Market Trends of Europe Vehicle Rental Industry
Online Segment of the Market to Gain Traction during the Forecast Period
The rising number of internet users and the increased convenience of availing online services for rental services serve as major determinants for the growth of the online segment of the market. Further, renting cars through online mediums is increasingly preferred by consumers as they can avoid the hassle of visiting physical locations and can compare prices, car make, and model from different platforms through browsing. Online mediums also assist in expanding the choice base of consumers before deciding.
• Northern and Western Europe boasted the highest internet penetration rate as of October 2023 worldwide. The internet penetration rate in Northern Europe touched 97.3%, followed by Western Europe, with an internet penetration of 93.7%. Southern Europe, on the other hand, recorded an internet penetration of 88.7% during the same period.
• In 2022, Norway and Denmark were ranked as the EU states with the highest share of the population using the internet on the Digital Economy and Society Index (DESI) by the European Commission. Both countries had an online usage penetration rate of more than 96% in 2022. In the same period, the average internet penetration in the European Union stood at around 89%.
Moreover, the growing tourism industry across Europe is also contributing to the demand for car rental services since international tourists can use online mediums to pre-book their desired vehicles. Therefore, with strategic government investment to develop and improve the tourism industry of the region, the online segment is expected to generate massive demand for renting cars over the forecast period.
• According to the United Nations’ World Tourism Organization (WTO), Spain, the United Kingdom, France, and Italy were the leading countries in Europe in terms of tourism receipts in 2022. Spain had the highest international tourism receipts in 2022, amounting to USD 72.9 billion, followed by the United Kingdom, with receipts touching USD 67.6 billion, and France, with international tourism receipts touching USD 59.7 billion.
Online players operating in the ecosystem are actively engaging to improve their user interface and are offering various value-added services, such as insurance coverage, to enhance customers' convenience and gain a competitive edge in the industry. With the rising smartphone and internet penetration rates across Europe and consumers’ preferences shifting toward low-cost private transportation for leisure purposes, the online segment of the market is expected to register surging growth over the coming years.
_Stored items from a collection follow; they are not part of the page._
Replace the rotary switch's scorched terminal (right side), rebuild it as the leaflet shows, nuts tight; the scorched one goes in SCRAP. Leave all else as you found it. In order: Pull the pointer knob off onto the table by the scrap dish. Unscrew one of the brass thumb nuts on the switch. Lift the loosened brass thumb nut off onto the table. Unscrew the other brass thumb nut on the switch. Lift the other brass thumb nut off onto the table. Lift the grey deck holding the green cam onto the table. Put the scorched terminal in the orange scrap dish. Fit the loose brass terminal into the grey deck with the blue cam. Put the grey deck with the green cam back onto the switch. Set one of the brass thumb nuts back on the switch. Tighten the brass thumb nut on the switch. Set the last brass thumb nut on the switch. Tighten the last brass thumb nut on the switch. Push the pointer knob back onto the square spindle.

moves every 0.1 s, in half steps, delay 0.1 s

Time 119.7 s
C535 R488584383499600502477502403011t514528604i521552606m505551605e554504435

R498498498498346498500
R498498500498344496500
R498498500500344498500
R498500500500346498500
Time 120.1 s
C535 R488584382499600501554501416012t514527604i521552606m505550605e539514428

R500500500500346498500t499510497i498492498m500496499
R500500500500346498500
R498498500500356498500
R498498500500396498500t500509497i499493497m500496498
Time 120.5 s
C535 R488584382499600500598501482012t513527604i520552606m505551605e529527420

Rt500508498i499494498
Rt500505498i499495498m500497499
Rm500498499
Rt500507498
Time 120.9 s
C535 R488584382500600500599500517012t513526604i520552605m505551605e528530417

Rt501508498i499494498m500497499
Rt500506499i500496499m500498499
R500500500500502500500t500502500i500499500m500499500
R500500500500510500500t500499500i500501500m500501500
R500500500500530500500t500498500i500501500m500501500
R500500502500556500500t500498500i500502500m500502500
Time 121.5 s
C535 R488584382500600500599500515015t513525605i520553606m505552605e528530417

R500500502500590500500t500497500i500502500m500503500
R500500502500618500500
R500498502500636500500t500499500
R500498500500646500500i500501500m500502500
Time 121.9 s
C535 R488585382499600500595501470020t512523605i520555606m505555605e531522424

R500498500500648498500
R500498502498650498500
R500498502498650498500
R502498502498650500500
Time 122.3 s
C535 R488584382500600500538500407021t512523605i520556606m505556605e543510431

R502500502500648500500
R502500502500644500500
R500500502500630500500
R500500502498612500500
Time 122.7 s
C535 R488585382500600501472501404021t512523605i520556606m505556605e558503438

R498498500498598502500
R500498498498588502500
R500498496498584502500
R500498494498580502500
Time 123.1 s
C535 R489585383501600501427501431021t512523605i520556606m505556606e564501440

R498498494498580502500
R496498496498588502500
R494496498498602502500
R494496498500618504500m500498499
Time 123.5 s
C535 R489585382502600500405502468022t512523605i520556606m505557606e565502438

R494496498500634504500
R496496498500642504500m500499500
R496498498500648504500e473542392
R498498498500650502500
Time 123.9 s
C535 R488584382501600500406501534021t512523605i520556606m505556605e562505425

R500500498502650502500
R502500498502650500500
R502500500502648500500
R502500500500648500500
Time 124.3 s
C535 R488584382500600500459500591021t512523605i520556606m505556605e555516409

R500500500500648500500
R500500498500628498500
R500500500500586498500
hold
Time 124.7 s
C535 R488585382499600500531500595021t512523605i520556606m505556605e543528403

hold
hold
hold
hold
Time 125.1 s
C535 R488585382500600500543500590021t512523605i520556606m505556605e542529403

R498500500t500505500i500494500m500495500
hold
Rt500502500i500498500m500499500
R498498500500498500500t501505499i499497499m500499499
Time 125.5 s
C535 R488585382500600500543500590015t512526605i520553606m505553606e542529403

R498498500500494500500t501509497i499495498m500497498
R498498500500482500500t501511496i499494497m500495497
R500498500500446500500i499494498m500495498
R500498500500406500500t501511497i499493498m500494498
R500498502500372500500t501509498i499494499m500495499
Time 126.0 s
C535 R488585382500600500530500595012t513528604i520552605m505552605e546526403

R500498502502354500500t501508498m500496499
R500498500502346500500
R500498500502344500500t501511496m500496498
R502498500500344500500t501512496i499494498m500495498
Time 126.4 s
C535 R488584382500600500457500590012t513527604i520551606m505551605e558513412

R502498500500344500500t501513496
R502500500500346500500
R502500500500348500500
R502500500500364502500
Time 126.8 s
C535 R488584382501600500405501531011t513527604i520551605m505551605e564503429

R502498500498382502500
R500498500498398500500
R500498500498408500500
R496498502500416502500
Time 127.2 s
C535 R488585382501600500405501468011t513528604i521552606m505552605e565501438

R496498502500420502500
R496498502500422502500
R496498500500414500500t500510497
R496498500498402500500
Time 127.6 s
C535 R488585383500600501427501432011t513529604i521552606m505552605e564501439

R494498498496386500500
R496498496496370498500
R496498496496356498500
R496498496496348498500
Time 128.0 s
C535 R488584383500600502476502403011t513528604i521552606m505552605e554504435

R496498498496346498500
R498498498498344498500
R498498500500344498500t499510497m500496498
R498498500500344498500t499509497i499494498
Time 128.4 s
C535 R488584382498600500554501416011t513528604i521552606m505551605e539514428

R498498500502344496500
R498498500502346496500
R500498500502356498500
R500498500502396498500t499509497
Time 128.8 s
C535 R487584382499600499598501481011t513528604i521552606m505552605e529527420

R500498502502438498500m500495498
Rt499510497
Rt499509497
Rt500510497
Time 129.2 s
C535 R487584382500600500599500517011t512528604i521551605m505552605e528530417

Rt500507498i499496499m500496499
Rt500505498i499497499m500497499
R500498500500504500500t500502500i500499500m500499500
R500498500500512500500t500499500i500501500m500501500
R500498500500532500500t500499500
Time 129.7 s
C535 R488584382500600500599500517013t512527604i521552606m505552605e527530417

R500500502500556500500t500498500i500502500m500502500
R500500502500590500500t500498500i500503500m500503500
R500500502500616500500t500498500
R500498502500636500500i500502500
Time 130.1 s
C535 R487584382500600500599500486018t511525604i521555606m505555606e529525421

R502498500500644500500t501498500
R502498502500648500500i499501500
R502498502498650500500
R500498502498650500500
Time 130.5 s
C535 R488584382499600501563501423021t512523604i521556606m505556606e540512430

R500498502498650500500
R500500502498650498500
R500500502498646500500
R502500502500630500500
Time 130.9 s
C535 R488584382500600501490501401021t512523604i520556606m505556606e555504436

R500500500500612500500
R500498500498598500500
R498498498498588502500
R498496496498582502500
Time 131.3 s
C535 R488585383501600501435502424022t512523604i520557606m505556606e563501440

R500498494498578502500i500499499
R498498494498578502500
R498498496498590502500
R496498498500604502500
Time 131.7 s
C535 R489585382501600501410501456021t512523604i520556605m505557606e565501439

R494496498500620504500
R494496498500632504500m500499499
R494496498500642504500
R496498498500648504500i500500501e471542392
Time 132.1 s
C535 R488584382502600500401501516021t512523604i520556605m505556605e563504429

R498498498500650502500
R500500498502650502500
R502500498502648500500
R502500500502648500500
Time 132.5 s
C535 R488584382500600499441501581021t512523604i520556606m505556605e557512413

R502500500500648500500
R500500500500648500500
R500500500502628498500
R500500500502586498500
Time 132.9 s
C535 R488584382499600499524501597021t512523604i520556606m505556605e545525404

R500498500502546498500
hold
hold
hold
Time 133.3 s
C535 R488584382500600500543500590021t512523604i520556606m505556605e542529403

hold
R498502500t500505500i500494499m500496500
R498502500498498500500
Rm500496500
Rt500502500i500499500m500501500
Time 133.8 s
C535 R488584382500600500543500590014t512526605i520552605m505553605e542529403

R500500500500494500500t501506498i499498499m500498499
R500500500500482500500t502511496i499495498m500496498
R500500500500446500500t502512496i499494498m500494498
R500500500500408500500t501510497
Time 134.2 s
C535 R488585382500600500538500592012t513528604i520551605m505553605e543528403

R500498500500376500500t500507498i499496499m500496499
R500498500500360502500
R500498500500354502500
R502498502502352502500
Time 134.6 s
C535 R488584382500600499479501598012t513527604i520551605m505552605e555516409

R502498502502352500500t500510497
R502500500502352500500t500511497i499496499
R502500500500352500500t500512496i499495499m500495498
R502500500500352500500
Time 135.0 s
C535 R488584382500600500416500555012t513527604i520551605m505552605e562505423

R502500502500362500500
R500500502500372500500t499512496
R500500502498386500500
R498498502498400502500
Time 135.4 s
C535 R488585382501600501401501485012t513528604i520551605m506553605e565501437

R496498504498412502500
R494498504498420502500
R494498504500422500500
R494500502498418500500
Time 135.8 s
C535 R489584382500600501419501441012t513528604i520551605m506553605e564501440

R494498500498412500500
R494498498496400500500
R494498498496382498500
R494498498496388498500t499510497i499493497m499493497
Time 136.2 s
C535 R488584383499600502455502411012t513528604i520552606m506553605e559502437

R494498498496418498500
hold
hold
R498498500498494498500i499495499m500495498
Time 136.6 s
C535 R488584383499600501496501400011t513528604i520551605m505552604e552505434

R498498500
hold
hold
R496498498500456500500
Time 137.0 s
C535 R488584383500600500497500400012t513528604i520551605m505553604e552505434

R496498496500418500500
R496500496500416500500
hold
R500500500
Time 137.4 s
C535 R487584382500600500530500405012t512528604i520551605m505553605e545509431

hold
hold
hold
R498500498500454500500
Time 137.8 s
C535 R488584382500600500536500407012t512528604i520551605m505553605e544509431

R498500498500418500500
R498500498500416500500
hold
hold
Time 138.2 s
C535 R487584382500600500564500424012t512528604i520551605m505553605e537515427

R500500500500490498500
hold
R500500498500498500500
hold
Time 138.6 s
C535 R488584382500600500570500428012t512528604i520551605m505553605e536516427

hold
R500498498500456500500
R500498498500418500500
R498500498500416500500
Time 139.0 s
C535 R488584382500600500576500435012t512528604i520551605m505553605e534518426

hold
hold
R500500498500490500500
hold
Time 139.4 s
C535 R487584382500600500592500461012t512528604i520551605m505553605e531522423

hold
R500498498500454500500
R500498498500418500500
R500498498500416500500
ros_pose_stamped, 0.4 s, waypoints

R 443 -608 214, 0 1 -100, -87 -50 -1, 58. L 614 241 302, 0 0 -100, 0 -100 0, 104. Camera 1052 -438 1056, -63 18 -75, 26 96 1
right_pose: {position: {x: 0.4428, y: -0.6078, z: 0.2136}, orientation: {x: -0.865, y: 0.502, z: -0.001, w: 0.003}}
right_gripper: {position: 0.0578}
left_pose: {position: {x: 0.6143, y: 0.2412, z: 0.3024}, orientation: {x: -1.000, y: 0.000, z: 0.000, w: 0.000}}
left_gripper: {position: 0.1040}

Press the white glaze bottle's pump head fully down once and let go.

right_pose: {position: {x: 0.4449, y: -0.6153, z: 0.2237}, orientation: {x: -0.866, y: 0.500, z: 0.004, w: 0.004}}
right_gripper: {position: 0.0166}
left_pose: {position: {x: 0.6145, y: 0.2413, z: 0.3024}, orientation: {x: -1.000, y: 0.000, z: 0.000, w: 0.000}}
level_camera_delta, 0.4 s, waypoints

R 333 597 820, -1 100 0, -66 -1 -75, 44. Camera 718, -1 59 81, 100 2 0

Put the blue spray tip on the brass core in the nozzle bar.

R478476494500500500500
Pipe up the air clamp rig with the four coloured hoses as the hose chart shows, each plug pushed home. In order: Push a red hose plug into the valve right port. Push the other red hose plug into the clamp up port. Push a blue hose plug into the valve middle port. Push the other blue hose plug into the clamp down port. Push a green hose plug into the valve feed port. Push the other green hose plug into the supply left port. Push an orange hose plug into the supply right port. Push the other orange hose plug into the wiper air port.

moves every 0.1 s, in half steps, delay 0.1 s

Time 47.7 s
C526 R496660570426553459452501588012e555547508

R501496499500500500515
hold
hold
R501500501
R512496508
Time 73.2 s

Germany to Dominate the Market during the Forecast Period
Consumers’ increasing preference toward availing private mediums of transportation for traveling purposes owing to the rising need for convenience in personal mobility, high internet penetration rate, and the growing number of tourists in Germany serve as major drivers for the growth of the car rental market in the country.
Due to the integration of several car rental platforms in the country, tourists have a wide range of options when choosing a platform that will offer a competitive price. Further, car rental services are becoming increasingly popular among tourists as they can choose the specific period they want to rent the car for rather than constantly being required to avail themselves of taxi services for transportation purposes.
• According to the Statistische Ämter des Bundes und der Länder, Berlin, Hamburg, Munich, Frankfurt, and Cologne were the leading popular destinations for tourists in Germany. In 2022, Berlin attracted nearly 10.4 million tourists, followed by Munich, which attracted 6.9 million tourists, and Hamburg with 6.8 million tourists during the same period.
• Moreover, according to the World Travel and Tourism Council, the travel and tourism industry contributed EUR 338.7 billion (USD 370.7 billion) to Germany's GDP in 2022, compared to EUR 374.4 billion (USD 409.8 billion) in 2021.
In line with the increasing focus of the government on promoting the electrification of vehicle fleets, various new entrants in the market are investing hefty sums to launch electric car rental services in the country. For instance,
• In October 2022, Sixt SE, a German car rental company, entered a long-term agreement with BYD Co. Ltd to buy 1,00,000 electric vehicles by 2028. These electric vehicles will be used to offer rental services worldwide, including across European countries, marking the company's significant shift toward electrifying its fleet between 70 and 90% by 2030.
Moreover, in recent years, the vacancy rate of office spaces across Germany has been declining, showcasing a strong sentiment of business professionals to resume work from office setups, thereby contributing to the massive demand for car rental services, as the corporate industry serves as a major end-user for this industry. In Karlsruhe City, the office real estate vacancy rate was only 1.7% in 2022 compared to 3.7% in 2021. With the expanding corporate industry and increasing preference of rental companies to integrate electric vehicles in their car rental fleet, car rental services in Germany are expected to register massive demand during the forecast period.